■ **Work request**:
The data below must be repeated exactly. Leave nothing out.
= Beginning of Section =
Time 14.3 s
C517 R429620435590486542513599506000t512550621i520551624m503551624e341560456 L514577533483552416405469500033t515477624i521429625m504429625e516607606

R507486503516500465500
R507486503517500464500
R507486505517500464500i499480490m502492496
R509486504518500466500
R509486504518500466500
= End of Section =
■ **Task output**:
Time 14.3 s
C517 R429620435590486542513599506000t512550621i520551624m503551624e341560456 L514577533483552416405469500033t515477624i521429625m504429625e516607606

R507486503516500465500
R507486503517500464500
R507486505517500464500i499480490m502492496
R509486504518500466500
R509486504518500466500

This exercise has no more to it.